BBC Radio 3, 9 February 2013
Occasionally there are plays broadcast across the airwaves whose subject-matter
inspires in listeners a combination of rage and compassion in equal quantities.
Fresh Berries is a good example of this. Catherine Johnson's play
deals with the ways in which young girls are forced into various forms of sexual indignity by predatory older men, in
exchange for (illusory) promises of eternal love. Natalie (Madeline Duggan), a vulnerable fifteen-year-old, has spent
much of her school life as an ugly duckling; spurned by boys her own age and teased by her contemporaries, she conceives
her love-affair with Justin (Carl Prekopp), as a means to confirm her identity; now she can truly describe
herself as a young woman. Justin plies her with gifts and insincere protestations of love; in exchange, he forces her
to prostitute herself, as well as pose indecently for the camera. Natalie's friend Georgia (Lizzy Watts) also encounters
Justin, and finds herself ensnared in the same vicious circle.
There is something frighteningly inevitable about this play, as Natalie eventually
discovers Justin's true nature and finds herself cast aside. Nor can she expect much sympathy from her family; her mother
has absconded, while her grandmother (Tilly Vosburgh) cannot really understand how she feels, both physically and emotionally.
In the end Natalie is left to fend for herself, a victim of a viciously uncaring world.

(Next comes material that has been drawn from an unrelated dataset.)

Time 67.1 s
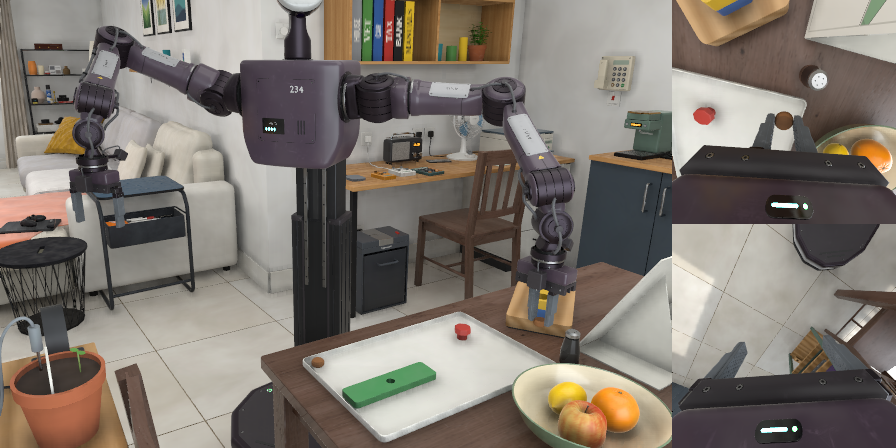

What makes Fresh Berries such a powerful piece of work is the way in which
writer Johnson and director Marian Nancarrow approach the material. While sympathizing with Natalie's plight, they do
not include over-emotional scenes for dramatic effect. Rather their purpose is to illuminate the issue of child exploitation,
in a drama-documentary fashion (recalling Ken Loach's Cathy Come Home from the mid-1960s), in the hope that listeners
will be inspired to act. The two leading performers, Duggan and Watts, cope admirably with difficult roles, while Prekopp,
as the exploitative Justin, makes us realize just how powerful young men can be, especially when dealing with vulnerable young
girls. Definitely a piece to remember.